Skip reranking when:

  • You retrieve only 3-5 candidates (the overhead isn't worth it)
  • Latency requirements are strict (cross-encoders add 50-200ms)
  • First-pass retrieval is already highly accurate

Cohere Rerank API

Cohere Rerank is a hosted reranking service that is easy to integrate:

bash
uv add cohere
python
import cohere

co = cohere.ClientV2(api_key="your-cohere-api-key")

query = "How does Docker networking work?"
documents = [
"Docker Compose orchestrates multiple containers for local development.",
"Docker networking allows containers to communicate with each other and the host.",
"The Docker daemon manages container lifecycle and image building.",
"Bridge networks are the default networking mode in Docker.",
"Docker overlay networks enable communication across multiple hosts.",
]

response = co.v2.rerank(
model="rerank-v3.5",
query=query,
documents=documents,
top_n=3,
)

print("Top 3 reranked results:")
for result in response.results:
print(f" [score={result.relevance_score:.3f}] {documents[result.index]}")

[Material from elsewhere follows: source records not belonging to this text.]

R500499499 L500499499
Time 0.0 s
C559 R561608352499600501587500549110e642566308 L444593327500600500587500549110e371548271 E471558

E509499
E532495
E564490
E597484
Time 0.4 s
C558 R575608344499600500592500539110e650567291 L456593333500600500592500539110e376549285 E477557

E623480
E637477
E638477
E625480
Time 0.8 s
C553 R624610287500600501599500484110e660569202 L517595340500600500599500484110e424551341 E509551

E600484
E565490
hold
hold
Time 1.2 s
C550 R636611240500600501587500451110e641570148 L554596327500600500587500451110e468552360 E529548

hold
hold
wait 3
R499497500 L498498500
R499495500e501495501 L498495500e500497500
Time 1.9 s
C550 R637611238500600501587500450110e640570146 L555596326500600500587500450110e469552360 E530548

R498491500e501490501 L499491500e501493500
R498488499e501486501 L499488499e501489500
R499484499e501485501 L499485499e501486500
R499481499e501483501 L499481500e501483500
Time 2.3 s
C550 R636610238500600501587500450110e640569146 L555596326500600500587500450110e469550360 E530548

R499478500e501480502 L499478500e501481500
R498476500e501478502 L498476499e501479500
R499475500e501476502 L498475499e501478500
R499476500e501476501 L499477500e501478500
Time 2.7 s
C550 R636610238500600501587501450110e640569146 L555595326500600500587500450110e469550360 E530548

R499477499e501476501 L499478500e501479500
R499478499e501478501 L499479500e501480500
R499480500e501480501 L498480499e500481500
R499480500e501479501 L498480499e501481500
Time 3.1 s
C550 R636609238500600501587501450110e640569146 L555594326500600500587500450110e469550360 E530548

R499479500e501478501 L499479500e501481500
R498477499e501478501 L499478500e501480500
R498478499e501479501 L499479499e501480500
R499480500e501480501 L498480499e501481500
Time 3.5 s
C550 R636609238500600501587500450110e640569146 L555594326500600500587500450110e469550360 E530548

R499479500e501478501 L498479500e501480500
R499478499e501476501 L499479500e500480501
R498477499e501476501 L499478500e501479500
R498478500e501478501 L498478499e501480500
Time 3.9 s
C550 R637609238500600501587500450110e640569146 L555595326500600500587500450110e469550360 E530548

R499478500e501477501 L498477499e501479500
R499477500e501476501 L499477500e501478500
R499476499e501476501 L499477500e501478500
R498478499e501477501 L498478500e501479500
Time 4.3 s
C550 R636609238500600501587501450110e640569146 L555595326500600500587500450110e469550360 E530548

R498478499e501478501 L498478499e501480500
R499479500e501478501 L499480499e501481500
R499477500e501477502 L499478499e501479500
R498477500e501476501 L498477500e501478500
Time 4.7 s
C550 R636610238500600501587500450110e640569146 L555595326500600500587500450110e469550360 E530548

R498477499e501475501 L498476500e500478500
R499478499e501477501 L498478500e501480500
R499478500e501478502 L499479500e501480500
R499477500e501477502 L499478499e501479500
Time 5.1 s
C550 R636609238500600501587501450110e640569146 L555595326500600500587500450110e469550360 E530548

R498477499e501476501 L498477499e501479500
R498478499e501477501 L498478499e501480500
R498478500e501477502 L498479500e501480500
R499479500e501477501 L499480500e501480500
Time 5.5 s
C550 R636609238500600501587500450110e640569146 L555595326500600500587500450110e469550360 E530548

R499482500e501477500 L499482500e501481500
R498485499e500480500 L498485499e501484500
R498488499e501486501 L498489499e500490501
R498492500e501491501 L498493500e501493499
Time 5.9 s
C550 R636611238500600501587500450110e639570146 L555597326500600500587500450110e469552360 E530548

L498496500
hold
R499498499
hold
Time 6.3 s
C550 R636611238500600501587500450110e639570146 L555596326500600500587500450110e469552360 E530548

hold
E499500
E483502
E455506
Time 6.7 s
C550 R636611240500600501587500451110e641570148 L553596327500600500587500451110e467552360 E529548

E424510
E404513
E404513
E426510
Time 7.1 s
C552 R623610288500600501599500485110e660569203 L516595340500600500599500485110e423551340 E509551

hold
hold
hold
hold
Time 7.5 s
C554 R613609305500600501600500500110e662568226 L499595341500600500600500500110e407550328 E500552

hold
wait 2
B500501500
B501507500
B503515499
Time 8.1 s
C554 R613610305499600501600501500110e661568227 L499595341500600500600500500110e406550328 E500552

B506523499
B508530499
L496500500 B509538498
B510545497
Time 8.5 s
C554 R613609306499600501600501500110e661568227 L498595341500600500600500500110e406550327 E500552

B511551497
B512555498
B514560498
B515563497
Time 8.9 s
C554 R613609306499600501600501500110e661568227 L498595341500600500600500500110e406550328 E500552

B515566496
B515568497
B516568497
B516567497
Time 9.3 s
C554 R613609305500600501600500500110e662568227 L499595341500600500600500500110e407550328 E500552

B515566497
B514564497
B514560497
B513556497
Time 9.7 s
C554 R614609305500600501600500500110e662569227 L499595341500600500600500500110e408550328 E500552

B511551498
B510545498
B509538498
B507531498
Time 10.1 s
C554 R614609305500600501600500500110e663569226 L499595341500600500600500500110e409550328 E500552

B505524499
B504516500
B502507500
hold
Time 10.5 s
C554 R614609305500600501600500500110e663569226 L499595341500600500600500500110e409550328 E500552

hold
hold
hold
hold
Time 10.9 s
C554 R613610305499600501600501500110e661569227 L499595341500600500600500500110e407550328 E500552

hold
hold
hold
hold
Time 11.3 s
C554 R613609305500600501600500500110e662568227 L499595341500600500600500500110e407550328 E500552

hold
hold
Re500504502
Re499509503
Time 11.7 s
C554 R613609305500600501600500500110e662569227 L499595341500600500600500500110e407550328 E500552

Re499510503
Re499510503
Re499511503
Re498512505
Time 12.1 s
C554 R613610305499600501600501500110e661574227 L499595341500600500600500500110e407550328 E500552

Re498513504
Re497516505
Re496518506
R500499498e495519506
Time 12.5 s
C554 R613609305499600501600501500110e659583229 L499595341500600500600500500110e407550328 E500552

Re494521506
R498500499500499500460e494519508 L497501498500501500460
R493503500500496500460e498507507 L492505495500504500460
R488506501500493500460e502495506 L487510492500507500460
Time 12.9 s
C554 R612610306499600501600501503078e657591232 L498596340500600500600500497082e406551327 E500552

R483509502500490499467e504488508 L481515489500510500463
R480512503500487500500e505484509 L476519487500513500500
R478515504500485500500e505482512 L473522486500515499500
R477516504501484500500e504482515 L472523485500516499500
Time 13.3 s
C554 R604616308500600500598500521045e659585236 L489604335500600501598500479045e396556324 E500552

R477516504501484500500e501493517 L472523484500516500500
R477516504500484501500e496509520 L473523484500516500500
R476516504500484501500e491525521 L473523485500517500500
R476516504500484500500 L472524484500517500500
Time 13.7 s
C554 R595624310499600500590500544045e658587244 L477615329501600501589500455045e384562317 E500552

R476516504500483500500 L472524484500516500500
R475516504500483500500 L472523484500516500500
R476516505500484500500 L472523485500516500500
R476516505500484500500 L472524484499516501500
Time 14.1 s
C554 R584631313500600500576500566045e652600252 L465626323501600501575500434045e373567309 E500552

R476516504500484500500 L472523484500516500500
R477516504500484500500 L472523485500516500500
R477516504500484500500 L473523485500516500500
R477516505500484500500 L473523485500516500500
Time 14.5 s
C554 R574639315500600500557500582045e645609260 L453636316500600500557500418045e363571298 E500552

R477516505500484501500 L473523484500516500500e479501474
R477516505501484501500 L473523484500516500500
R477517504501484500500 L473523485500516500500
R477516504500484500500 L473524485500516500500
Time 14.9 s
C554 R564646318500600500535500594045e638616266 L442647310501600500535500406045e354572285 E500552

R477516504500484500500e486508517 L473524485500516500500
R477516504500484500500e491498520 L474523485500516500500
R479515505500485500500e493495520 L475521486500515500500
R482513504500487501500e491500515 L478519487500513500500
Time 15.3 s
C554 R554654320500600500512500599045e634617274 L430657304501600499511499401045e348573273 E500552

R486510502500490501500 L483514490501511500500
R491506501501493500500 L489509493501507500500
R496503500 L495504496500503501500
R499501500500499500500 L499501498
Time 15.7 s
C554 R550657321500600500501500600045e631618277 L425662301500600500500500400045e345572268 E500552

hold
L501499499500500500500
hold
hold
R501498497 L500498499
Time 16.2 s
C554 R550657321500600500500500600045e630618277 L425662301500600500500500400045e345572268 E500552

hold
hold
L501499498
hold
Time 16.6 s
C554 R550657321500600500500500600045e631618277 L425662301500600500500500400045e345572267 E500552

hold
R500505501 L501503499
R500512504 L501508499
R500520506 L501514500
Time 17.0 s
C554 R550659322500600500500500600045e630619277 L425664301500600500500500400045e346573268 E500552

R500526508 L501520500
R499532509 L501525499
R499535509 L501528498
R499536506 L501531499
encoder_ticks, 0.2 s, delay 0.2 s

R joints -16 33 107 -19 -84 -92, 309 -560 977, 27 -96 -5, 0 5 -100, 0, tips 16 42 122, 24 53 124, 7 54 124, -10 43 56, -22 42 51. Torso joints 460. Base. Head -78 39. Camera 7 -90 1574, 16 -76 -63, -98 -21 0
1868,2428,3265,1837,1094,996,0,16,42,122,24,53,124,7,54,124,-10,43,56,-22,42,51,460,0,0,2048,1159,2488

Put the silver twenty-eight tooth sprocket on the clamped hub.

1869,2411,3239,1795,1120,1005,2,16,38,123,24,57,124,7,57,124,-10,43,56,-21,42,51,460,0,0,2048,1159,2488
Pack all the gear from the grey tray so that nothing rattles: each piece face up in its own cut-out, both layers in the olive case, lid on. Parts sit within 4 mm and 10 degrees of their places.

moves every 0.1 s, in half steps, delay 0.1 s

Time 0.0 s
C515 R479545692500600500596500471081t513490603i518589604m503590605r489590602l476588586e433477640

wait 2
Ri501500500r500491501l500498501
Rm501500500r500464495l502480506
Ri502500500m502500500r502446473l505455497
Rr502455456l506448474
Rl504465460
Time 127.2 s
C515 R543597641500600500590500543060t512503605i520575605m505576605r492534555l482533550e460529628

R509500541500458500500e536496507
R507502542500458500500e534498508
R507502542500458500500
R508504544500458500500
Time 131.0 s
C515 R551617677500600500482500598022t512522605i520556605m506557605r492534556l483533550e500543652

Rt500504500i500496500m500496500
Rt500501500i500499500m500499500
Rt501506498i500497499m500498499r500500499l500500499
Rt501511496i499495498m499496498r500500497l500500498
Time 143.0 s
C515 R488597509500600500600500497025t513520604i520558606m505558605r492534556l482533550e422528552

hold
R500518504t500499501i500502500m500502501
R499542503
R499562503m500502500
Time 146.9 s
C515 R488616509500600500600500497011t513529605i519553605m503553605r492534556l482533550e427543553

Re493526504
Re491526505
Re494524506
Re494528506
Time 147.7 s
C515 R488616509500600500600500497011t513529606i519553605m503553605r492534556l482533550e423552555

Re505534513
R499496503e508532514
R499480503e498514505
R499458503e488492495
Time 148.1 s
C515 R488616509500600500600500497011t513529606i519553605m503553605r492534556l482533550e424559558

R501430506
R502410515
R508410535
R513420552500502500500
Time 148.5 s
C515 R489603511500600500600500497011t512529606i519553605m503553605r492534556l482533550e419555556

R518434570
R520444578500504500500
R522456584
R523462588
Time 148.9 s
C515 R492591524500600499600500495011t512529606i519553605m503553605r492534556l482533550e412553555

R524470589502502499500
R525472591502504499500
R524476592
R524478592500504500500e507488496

Full RAG Pipeline with Reranking

python
from openai import OpenAI
import cohere

openai_client = OpenAI()
cohere_client = cohere.ClientV2(api_key="your-cohere-api-key")

def rag_with_reranking(query: str, collection, top_k: int = 3) -> str:
"""Full RAG pipeline: retrieve → rerank → generate."""

# Step 1: First-pass retrieval (get more candidates than needed)
results = collection.query(
query_texts=[query],
n_results=20, # Retrieve 20, will rerank to top 3
)
candidates = results["documents"][0]

# Step 2: Rerank
rerank_response = cohere_client.v2.rerank(
model="rerank-v3.5",
query=query,
documents=candidates,
top_n=top_k,
)

# Get top reranked documents
top_docs = [candidates[r.index] for r in rerank_response.results]

# Step 3: Generate answer with reranked context
context = "\n\n".join(top_docs)
response = openai_client.chat.completions.create(
model="gpt-4o-mini",
messages=[
{
"role": "system",
"content": "Answer the question based on the provided context. "
"If the context doesn't contain the answer, say so."
},
{
"role": "user",
"content": f"Context:\n{context}\n\nQuestion: {query}"
}
]
)

return response.choices[0].message.content

# Usage
answer = rag_with_reranking("How does Docker networking work?", collection)
print(answer)

Reranker Model Comparison

ModelTypeSpeedQualityCost
ms-marco-MiniLM-L-6-v2Local cross-encoderFastGoodFree
ms-marco-electra-baseLocal cross-encoderMediumBetterFree
Cohere rerank-v3.5APIFastBest$0.002/query
BGE-reranker-largeLocal cross-encoderSlowVery GoodFree
Latency budget

In a RAG pipeline, allocate your latency budget:

  • Retrieval: 50-100ms
  • Reranking: 50-200ms
  • LLM generation: 500-2000ms

Reranking typically adds 10-20% to total latency but can improve answer quality by 15-30%.